Moral of the story:  i am happiest when people for cook me in clean houses.

i have been promised that living this way is sustainable

This weekend i was pretty stressed about a looming art history test for most of it.  Yesterday i spent nearly every waking hour at the library, which helped with the stress a bit, but also made me very aware of how little i know about the Baroque, Rococo, Romanticism, and The Enlightenment, which is what the exam is about, along with 40+ images.

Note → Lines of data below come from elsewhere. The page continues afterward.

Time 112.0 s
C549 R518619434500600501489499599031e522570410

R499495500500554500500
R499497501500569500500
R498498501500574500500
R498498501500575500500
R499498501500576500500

The hardest part of the test, for me, is that the professor also shows us a piece we’ve never seen, and we have to guess where and when, and give evidence.  I’ve never been right, so far, but i want to be right.  i study like a maniac.  thus, yesterday.  i love leaving a test and feeling like i DID it.

when i was finally ready to retire from studying, around 130, i got in bed, snuggled up under the quilt, pushed my cold toes up against knox’s warm legs, and…couldn’t sleep.  for hours.   there was too much thinking to do.

i know it was a combination of the caffeine and the over-studying (and maybe the universe punishing me for going to starbucks), but it reminded me so much of when i was a little girl.  i used to worry, a lot.  even as a teenager i would bolt through dark rooms and refuse to look out the window at night.  when i would get into bed and try to sleep, i couldn’t.  sometimes i would get up and write lists of things i needed to think about, and then lay down and try to sleep again.

getting married changed that.  knox makes me feel safe, and he was around for me to talk to at night.  Going to sleep is a lot easier with the day’s events off my mind.

But last night K was sleeping, and for the aforementioned reasons, i was not.

Anyway, that’s just another reason i love him.
-Here’s another:  how many mothers-of-two get to go to college full time and follow their dreams to an occupation that isn’t necessarily extremely profitable?  One.  Me.
-(Another, related:) I haven’t cooked a meal since August.  (i do make breakfasts for shiloh, and lunches.   that is all.)
-He worked all week, and then spent saturday doing the same thing he does at work for free, so a refugee can have a livable, affordable apartment.  and had a good time while doing it.
-As Amanda says, who needs tv with Knox around?

it makes my stomach hurt when people don’t like me.